My paper Exploring Social Annotations for Web Document Classification has been accepted for publication and presentation at the Semantic Web track of this year’s ACM Symposium on Applied Computing (SAC), which will be held in Fortaleza, Ceará, Brazil, from March 16-20, 2008.
Social annotation via collaborative tagging describes the process by which many users add metadata in the form of unstructured keywords to shared content. The recent success of web services with such a tagging component like del.icio.us or Flickr has provided a plethora of user-supplied metadata about web content for everyone to leverage.

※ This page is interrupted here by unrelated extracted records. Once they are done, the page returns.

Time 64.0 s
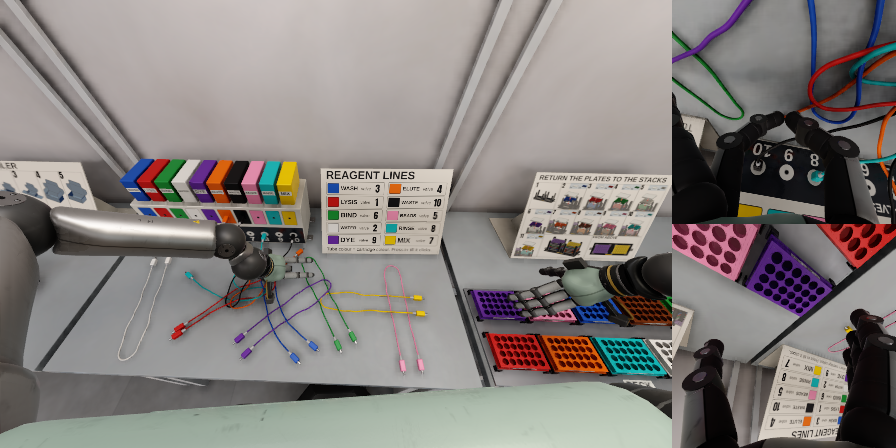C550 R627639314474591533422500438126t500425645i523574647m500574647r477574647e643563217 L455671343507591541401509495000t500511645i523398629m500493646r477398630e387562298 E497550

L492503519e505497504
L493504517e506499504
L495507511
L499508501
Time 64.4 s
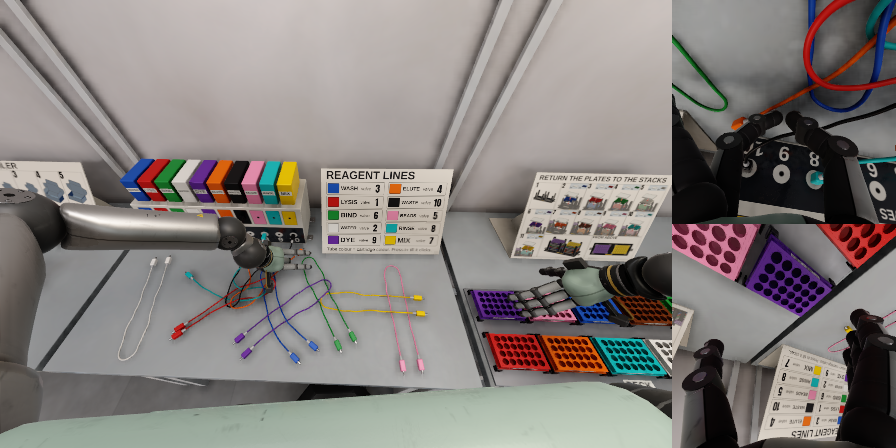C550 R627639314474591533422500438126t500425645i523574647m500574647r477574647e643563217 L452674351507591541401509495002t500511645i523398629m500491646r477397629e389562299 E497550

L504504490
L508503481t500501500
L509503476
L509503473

In this paper, we explore and analyze social annotations and tagging with regard to their usefulness for web document classification. We are interested in finding out which kinds of documents are annotated more by end users than others, how users tend to annotate these documents, and in particular how this user-generated folksonomy compares with a top-down taxonomy maintained by classification experts for the same set of documents. We describe what can be deduced from the results for further research and development in the areas of document classification and information retrieval. Our work is based on large sets of real-world data, comprising a random sample of 100,000 web documents combined with data retrieved from the social bookmarking service del.icio.us, the Open Directory catalogue, and the search engine Google. The data set of our experiments is freely available for research.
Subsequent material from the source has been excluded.